Question

What is the impedance of a series RLC circuit when the frequency of time- varying emf is set to the resonant frequency of the circuit?

Short answer

Answer: At the resonant frequency, the impedance of a series RLC circuit is equal to the resistance R.

Step-by-step solution

Recall the formula for resonant frequency

For a series RLC circuit, the resonant frequency is given by the formula: \[ f_r = \frac{1}{2 \pi \sqrt{LC}} \] where L is the inductance, C is the capacitance, and \(f_r\) is the resonant frequency.

Recall the formula for the impedance

The impedance of a series RLC circuit is given by the formula: \[ Z = \sqrt{R^2 + (\omega L - \frac{1}{\omega C})^2} \] where R is the resistance, L is the inductance, C is the capacitance, \(\omega\) is the angular frequency, and Z is the impedance.

Calculate the angular frequency at resonance

At resonance, the angular frequency of the time-varying emf is equal to the angular frequency of the resonant frequency. We can use the following relationship between angular frequency and frequency: \[ \omega = 2 \pi f \] Since we know the resonant frequency, we can plug it in to calculate the angular frequency at resonance: \[ \omega_r = 2 \pi f_r \]

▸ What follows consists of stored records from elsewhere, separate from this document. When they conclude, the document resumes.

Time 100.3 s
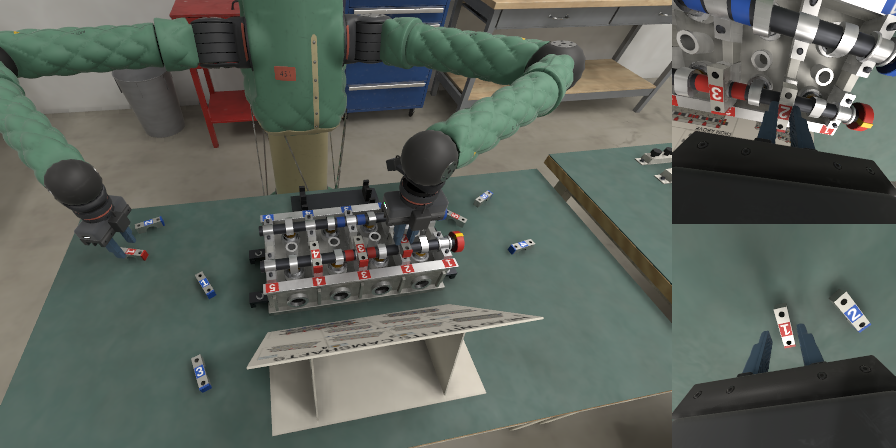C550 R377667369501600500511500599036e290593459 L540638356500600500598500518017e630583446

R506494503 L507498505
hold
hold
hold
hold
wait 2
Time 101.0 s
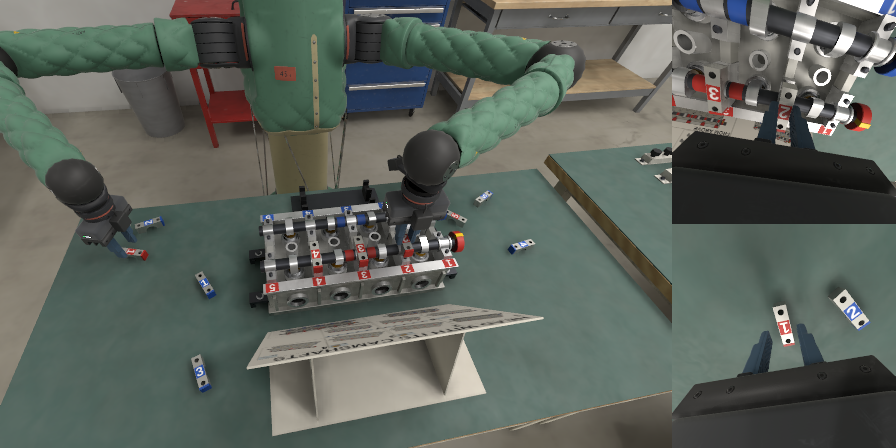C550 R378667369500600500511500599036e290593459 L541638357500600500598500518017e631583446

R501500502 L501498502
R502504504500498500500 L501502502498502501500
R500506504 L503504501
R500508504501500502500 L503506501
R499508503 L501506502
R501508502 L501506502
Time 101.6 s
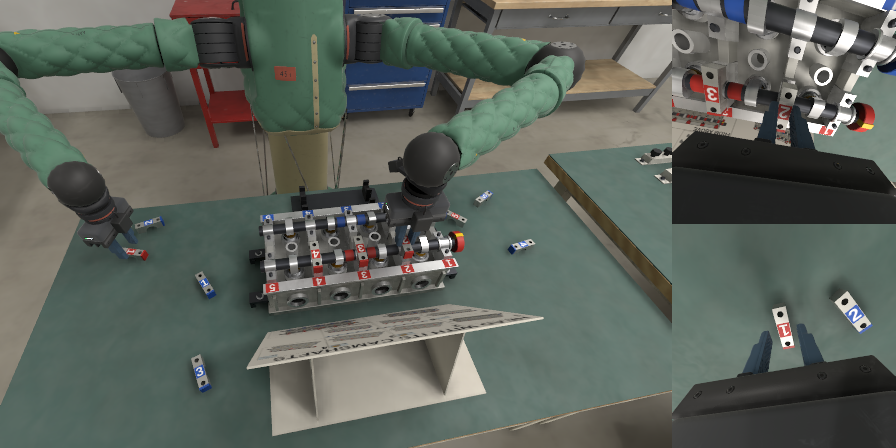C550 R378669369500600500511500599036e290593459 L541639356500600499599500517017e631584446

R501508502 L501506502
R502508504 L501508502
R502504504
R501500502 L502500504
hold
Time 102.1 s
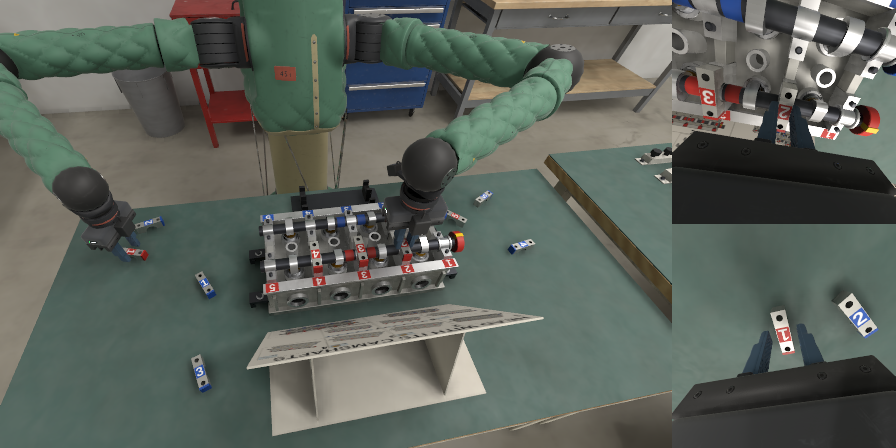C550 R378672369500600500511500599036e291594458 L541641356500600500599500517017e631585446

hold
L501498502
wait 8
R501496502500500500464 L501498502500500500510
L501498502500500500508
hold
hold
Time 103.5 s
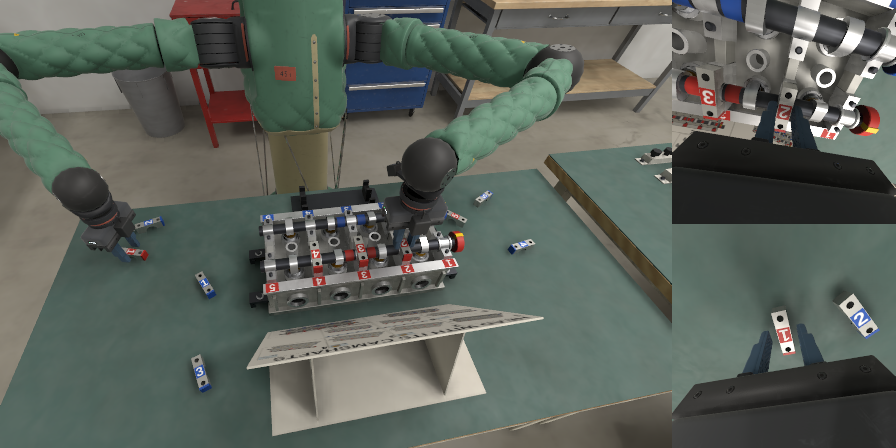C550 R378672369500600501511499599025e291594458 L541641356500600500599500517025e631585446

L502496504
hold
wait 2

Calculate the impedance at resonance

Now, we can find the impedance at the resonant frequency by plugging in the values of R, L, and C and the angular frequency at resonance into the impedance formula: \[ Z_r = \sqrt{R^2 + (\omega_r L - \frac{1}{\omega_r C})^2} \] At resonance, the reactive parts of the impedance, the inductive reactance, and the capacitive reactance are equal and thus cancel each other out. Therefore, the impedance formula simplifies to: \[ Z_r = \sqrt{R^2 + (0)^2} = R \] So, the impedance of the series RLC circuit at the resonant frequency is equal to the resistance R.